On 21 March 2013 21:46, Iain Buclaw <ibuclaw@ubuntu.com> wrote:

On 21 March 2013 20:29, Jacob Carlborg <doob@me.com> wrote:
The code below works fine without optimizations. But with optimizations (the -O flag) turned on it segfaults. The behavior with optimizations turned on is a bit different depending on which version of DMD I try and if I compile for 32 or 64bit.

DMD 2.062 64bit: Segfault
DMD 2.062 32bit: Prints a huge array then segfault
DMD 2.061 64bit: Segfault
DMD 2.061 32bit: Prints a fairly small array (10 elements) with random numbers
DMD head (7dcc72a997) 32bit: Bus error: 10

I'm using Mac OS X 10.8.2.

import std.stdio;

int[]* getDeserializedSlice ()
{
    void[] a = [1, 2, 3, 4, 5].dup;
    auto b = &a;

    if (auto c = b)
        auto d = &(cast(int[]) *c)[1 .. 1 + 2];

    return null;
}

void main ()
{
    writeln(*getDeserializedSlice());
}


Is the above code supposed to work? The test case might look a bit strange, the full source code is here:

https://github.com/jacob-carlborg/orange/blob/master/orange/serialization/Serializer.d#L1672

--
/Jacob Carlborg


As I see it, that code should *always* cause a segmentation fault.

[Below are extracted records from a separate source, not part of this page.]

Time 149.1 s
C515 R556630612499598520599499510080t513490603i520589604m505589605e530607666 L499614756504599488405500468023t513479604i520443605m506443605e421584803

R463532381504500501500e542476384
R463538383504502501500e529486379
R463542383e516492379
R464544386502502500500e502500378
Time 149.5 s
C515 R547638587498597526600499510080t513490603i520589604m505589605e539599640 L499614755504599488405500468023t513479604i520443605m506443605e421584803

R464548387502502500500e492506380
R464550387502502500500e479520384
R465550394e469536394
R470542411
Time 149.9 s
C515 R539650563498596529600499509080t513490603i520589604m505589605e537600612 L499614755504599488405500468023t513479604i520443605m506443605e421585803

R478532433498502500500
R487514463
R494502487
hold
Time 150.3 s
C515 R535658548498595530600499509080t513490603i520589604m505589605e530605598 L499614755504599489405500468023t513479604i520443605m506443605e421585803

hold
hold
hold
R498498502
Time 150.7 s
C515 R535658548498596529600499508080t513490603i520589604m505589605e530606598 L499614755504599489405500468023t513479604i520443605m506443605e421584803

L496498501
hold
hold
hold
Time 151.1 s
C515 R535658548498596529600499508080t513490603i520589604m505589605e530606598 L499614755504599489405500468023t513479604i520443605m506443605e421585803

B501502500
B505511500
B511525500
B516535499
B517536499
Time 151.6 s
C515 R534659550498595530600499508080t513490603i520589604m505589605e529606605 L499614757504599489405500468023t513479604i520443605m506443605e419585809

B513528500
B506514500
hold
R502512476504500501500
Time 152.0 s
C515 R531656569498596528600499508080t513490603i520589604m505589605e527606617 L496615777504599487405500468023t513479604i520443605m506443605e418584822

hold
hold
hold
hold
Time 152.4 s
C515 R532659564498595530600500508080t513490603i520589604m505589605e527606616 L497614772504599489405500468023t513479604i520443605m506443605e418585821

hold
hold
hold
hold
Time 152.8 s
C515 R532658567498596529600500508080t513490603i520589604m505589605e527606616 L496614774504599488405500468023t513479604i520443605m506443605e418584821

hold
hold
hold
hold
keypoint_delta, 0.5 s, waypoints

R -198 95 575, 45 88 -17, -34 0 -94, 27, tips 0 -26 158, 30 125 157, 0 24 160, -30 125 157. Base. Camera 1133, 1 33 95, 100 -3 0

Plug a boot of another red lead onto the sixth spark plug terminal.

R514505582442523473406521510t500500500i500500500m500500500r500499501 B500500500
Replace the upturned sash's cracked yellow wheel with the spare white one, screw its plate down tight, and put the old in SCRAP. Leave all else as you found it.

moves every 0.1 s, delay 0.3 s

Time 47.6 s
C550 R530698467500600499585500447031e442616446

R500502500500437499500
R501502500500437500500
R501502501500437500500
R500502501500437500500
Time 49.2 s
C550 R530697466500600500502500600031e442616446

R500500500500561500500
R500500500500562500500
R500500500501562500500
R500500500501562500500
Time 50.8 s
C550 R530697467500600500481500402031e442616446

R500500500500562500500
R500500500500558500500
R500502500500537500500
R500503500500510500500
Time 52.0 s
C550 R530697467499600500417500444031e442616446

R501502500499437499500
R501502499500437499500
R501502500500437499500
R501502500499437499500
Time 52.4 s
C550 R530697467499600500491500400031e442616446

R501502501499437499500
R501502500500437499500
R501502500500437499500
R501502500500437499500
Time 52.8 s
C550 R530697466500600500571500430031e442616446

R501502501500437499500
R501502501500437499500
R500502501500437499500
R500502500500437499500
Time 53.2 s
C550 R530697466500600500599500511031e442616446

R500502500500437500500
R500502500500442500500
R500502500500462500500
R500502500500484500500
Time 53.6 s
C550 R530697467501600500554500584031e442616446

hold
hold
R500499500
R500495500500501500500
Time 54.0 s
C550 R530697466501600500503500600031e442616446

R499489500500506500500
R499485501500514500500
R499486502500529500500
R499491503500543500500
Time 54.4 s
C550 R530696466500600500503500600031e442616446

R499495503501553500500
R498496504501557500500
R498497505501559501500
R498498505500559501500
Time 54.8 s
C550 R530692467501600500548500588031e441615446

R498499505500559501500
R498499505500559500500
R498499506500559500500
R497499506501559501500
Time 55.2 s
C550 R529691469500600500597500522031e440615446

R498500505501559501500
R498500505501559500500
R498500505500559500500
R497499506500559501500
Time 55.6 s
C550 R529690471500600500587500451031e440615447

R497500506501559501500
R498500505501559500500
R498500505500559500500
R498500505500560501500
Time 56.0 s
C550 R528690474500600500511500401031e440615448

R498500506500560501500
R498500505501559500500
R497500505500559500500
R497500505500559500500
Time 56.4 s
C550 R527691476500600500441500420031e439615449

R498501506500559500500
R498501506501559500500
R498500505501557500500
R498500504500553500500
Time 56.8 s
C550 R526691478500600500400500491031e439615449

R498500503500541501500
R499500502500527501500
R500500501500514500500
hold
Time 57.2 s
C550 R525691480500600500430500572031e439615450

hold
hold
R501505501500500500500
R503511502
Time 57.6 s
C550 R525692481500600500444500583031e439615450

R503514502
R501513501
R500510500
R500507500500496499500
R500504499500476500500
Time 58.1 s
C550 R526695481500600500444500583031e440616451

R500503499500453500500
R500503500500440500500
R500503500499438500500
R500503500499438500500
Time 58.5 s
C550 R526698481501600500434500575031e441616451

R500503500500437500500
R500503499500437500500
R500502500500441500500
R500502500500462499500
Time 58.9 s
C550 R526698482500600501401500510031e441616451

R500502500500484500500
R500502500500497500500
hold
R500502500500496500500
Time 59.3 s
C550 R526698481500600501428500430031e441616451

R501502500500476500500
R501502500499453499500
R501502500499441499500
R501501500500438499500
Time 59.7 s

You are returning 'null', and then dereferencing it...


Just to be clear, the program should stop at the point of:

writeln(*getDeserializedSlice())

Where getSerializedSlice() has returned 'null' and then null gets dereferenced.  All other behaviours where the program tries to print *(null) are wrong code.